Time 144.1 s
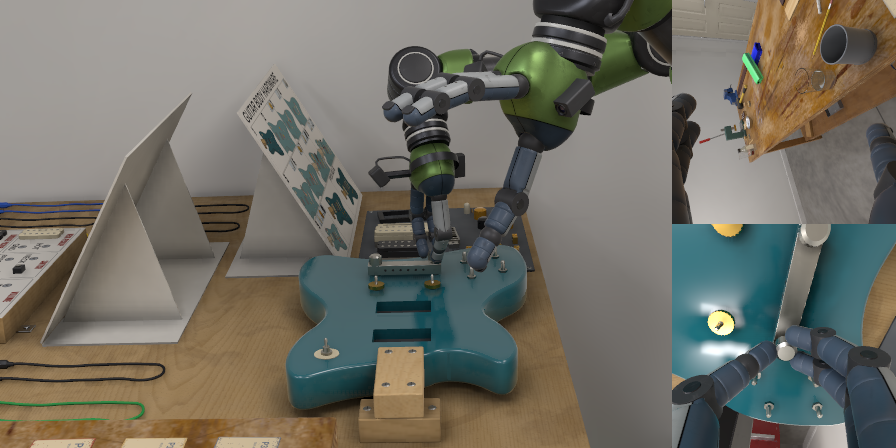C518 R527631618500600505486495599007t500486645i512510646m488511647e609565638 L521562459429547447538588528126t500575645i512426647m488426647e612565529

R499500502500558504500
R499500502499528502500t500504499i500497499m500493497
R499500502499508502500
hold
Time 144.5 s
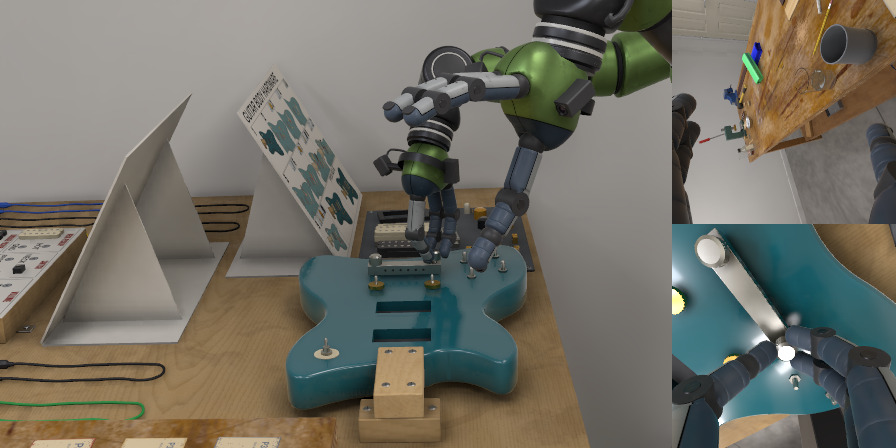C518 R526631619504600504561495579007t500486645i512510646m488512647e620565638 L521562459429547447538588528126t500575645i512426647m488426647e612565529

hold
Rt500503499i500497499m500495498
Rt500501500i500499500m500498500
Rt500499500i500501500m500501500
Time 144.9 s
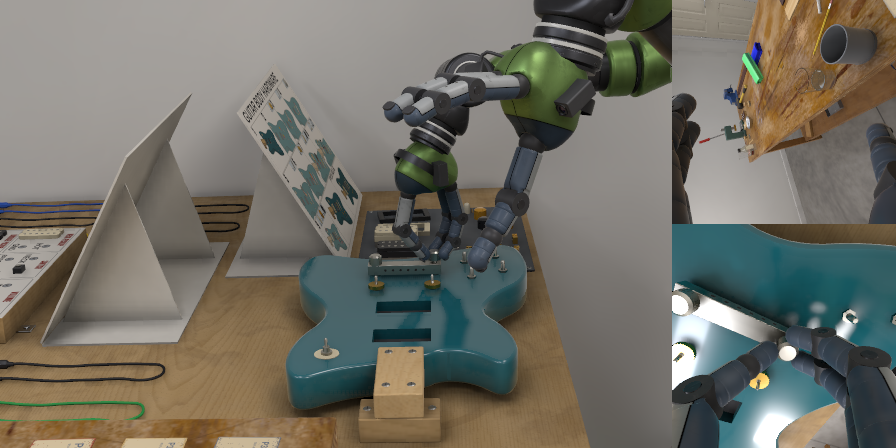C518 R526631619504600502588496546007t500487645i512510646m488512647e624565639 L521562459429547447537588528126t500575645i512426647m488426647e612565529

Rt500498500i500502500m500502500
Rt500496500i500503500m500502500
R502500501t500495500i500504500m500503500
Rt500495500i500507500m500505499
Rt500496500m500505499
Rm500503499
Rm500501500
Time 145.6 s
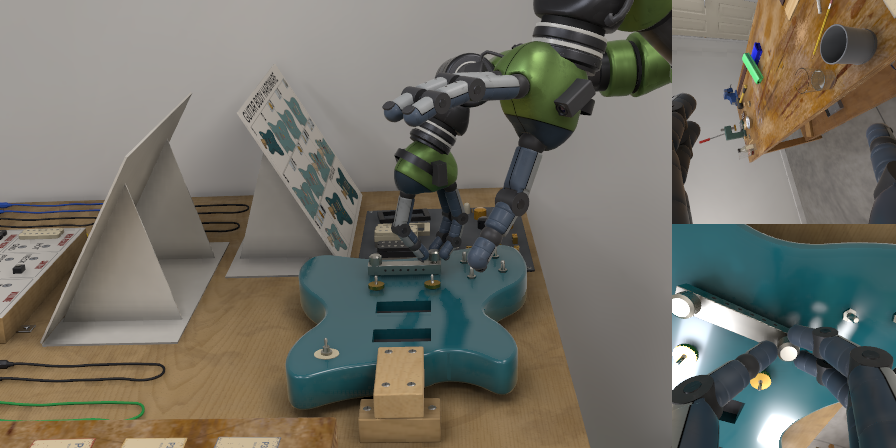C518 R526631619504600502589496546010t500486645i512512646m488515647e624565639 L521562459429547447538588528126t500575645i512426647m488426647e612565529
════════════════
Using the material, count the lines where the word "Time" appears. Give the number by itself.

4